VANISHING POINT

A Magical Connection?

John Perry Barlow

Imagine that after living for a long time in a small town, you find everyone else who lives there has started speaking a language you never heard before. They start dressing differently, thinking unimaginable thoughts, and generally losing a familiar affect.

I'm not talking about a third iteration of Invasion of the Body Snatchers. I'm describing what seems to have happened to the NeXT community over the last two years, at least from my parochial perspective. Each passing issue of NeXTWORLD seems more impenetrable. It is filled with references to CORBA (which I gather not to be a form of herpetology), inheritance (which has nothing to do with probate), and dynamic messaging exchange (most certainly not love letters).

In other words, IS culture has taken over (much as I predicted it would when I first heard the dreary phrase "mission-critical custom app"), and it uses the sort of hermetic lingo I'd expect from people who've actually read IBM service manuals cover to cover. This may be a gratuitously insulting way of defending the possibly ignorant proposal I'm about to make for opening up the object culture of NEXTSTEP to another kind of foreigner.

I had an experience the other day that made me think differently about the future of soft objects. I went down to General Magic, a little Silicon Valley start-up with ambitions as huge as its backers: Apple, Motorola, Sony, and AT&T. General Magic is mainly a swell sandbox for Bill Atkinson and Andy Hertzfeld, the playful wizards who gave us, among other things, the Macintosh interface and HyperCard.

General Magic is also a major NeXT refugee camp. Fully ten percent of its staff are former NeXT employees, and even more of the remainder helped Steve Jobs create the Macintosh. The software they are creating will, I think, make objects as friendly and ubiquitous as Frisbees. They are developing two products aimed primarily, though not exclusively, at Personal Digital Assistants (PDAs).

The products are Magic Cap, a PDA interface as obvious as your living room, and TeleScript, a platform-independent object-based language that I believe is destined to become the PostScript of telecom. TeleScript's so-called independent "agents" seem so viral that I predict we will need special agents to protect us from bands of digital hooligans roaming cyberspace.

What does this have to do with NeXT? Little, apparently, given that Magic Cap currently supports only the Mac and Windows. Nevertheless, the NEXTSTEP and General Magic software ecologies have more architectural commonality with each other than they do with any other existing environment. They contain very similar species that simply don't yet speak the same language.

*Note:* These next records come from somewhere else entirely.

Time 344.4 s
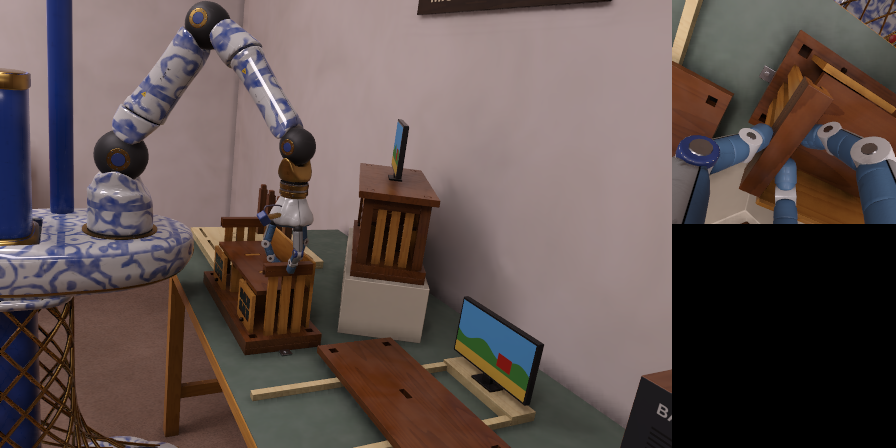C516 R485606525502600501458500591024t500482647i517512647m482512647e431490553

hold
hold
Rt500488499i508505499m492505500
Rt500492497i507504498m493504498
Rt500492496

Here is where I leap in over my technical depth. I don't really know C++ from an exceptionally mediocre report-card grade, but it does seem to me that it might be fairly easy to create an interpretive substrate upon which both kinds of objects could flourish and interact.

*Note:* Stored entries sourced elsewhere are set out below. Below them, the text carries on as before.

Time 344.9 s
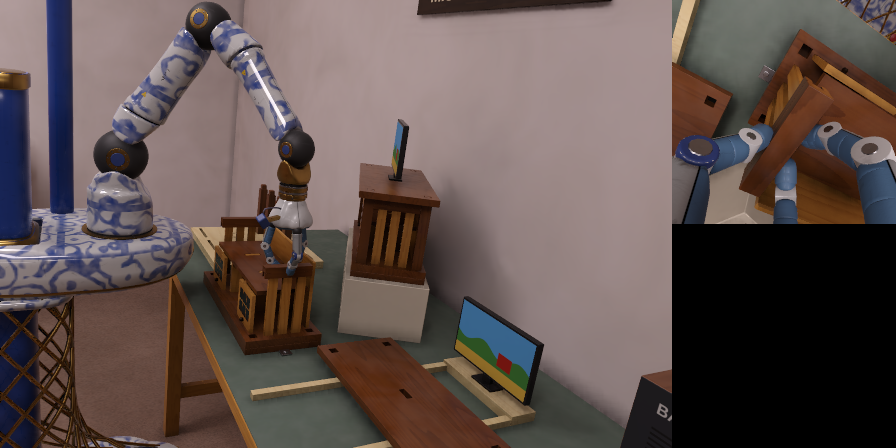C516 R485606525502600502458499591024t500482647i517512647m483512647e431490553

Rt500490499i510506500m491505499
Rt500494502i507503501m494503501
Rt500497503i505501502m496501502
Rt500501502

Furthermore, the NeXT community has a programming paradigm that ought to adapt readily to the environments that General Magic is creating. And finally, a lot of the people in these two companies have personal relationships that could speed integration.

If NeXT is to succeed, it needs not only to provide a seamless continuity between the desktop and the central office's mainframe, but also extend into the coat pockets in which the businesspeople of the future will keep most of their immediate information. Neither company has the resources to make that happen yet. It will be up to you IS guys to do that.

John Perry Barlow performs his magic here each month.